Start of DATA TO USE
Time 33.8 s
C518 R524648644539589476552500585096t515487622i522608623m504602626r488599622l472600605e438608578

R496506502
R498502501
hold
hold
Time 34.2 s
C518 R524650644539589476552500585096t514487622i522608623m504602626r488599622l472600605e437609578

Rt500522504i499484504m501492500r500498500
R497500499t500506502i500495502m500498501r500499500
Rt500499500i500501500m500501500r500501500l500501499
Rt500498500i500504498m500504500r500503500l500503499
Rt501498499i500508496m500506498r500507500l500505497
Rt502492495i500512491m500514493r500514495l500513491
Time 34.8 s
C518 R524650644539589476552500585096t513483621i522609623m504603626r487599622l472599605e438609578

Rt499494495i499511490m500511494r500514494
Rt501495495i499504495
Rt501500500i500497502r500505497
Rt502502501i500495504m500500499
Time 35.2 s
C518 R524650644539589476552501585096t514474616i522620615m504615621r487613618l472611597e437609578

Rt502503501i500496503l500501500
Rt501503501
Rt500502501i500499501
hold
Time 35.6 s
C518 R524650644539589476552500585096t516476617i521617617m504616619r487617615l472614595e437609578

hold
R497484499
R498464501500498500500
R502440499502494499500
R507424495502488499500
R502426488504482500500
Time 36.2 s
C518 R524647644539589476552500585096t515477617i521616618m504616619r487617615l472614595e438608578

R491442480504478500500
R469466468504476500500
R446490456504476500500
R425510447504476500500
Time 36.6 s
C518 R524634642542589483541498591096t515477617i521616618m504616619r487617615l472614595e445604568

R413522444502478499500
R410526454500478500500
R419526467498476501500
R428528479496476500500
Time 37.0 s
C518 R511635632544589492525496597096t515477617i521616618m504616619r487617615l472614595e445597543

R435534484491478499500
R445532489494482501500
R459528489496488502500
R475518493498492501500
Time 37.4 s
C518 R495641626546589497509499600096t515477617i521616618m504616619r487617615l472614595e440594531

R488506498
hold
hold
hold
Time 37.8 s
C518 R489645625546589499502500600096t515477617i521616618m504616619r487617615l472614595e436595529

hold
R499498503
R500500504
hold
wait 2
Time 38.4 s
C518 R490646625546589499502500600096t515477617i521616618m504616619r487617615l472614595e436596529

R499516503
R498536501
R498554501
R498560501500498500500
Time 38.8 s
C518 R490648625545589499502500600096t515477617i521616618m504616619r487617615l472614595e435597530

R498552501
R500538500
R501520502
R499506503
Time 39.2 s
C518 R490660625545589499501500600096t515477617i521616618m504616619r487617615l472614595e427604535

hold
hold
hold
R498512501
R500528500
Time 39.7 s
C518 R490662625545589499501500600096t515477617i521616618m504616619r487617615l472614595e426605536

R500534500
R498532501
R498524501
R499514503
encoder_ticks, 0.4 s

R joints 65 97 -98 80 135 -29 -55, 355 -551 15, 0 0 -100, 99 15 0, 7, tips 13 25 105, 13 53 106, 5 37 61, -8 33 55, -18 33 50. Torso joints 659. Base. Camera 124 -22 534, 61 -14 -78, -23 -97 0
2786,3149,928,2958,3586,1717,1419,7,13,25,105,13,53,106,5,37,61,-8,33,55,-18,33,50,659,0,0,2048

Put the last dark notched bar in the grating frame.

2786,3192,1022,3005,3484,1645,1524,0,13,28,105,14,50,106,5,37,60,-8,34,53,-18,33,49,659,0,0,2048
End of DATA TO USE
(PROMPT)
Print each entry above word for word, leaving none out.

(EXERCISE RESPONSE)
Time 33.8 s
C518 R524648644539589476552500585096t515487622i522608623m504602626r488599622l472600605e438608578

R496506502
R498502501
hold
hold
Time 34.2 s
C518 R524650644539589476552500585096t514487622i522608623m504602626r488599622l472600605e437609578

Rt500522504i499484504m501492500r500498500
R497500499t500506502i500495502m500498501r500499500
Rt500499500i500501500m500501500r500501500l500501499
Rt500498500i500504498m500504500r500503500l500503499
Rt501498499i500508496m500506498r500507500l500505497
Rt502492495i500512491m500514493r500514495l500513491
Time 34.8 s
C518 R524650644539589476552500585096t513483621i522609623m504603626r487599622l472599605e438609578

Rt499494495i499511490m500511494r500514494
Rt501495495i499504495
Rt501500500i500497502r500505497
Rt502502501i500495504m500500499
Time 35.2 s
C518 R524650644539589476552501585096t514474616i522620615m504615621r487613618l472611597e437609578

Rt502503501i500496503l500501500
Rt501503501
Rt500502501i500499501
hold
Time 35.6 s
C518 R524650644539589476552500585096t516476617i521617617m504616619r487617615l472614595e437609578

hold
R497484499
R498464501500498500500
R502440499502494499500
R507424495502488499500
R502426488504482500500
Time 36.2 s
C518 R524647644539589476552500585096t515477617i521616618m504616619r487617615l472614595e438608578

R491442480504478500500
R469466468504476500500
R446490456504476500500
R425510447504476500500
Time 36.6 s
C518 R524634642542589483541498591096t515477617i521616618m504616619r487617615l472614595e445604568

R413522444502478499500
R410526454500478500500
R419526467498476501500
R428528479496476500500
Time 37.0 s
C518 R511635632544589492525496597096t515477617i521616618m504616619r487617615l472614595e445597543

R435534484491478499500
R445532489494482501500
R459528489496488502500
R475518493498492501500
Time 37.4 s
C518 R495641626546589497509499600096t515477617i521616618m504616619r487617615l472614595e440594531

R488506498
hold
hold
hold
Time 37.8 s
C518 R489645625546589499502500600096t515477617i521616618m504616619r487617615l472614595e436595529

hold
R499498503
R500500504
hold
wait 2
Time 38.4 s
C518 R490646625546589499502500600096t515477617i521616618m504616619r487617615l472614595e436596529

R499516503
R498536501
R498554501
R498560501500498500500
Time 38.8 s
C518 R490648625545589499502500600096t515477617i521616618m504616619r487617615l472614595e435597530

R498552501
R500538500
R501520502
R499506503
Time 39.2 s
C518 R490660625545589499501500600096t515477617i521616618m504616619r487617615l472614595e427604535

hold
hold
hold
R498512501
R500528500
Time 39.7 s
C518 R490662625545589499501500600096t515477617i521616618m504616619r487617615l472614595e426605536

R500534500
R498532501
R498524501
R499514503
encoder_ticks, 0.4 s

R joints 65 97 -98 80 135 -29 -55, 355 -551 15, 0 0 -100, 99 15 0, 7, tips 13 25 105, 13 53 106, 5 37 61, -8 33 55, -18 33 50. Torso joints 659. Base. Camera 124 -22 534, 61 -14 -78, -23 -97 0
2786,3149,928,2958,3586,1717,1419,7,13,25,105,13,53,106,5,37,61,-8,33,55,-18,33,50,659,0,0,2048

Put the last dark notched bar in the grating frame.

2786,3192,1022,3005,3484,1645,1524,0,13,28,105,14,50,106,5,37,60,-8,34,53,-18,33,49,659,0,0,2048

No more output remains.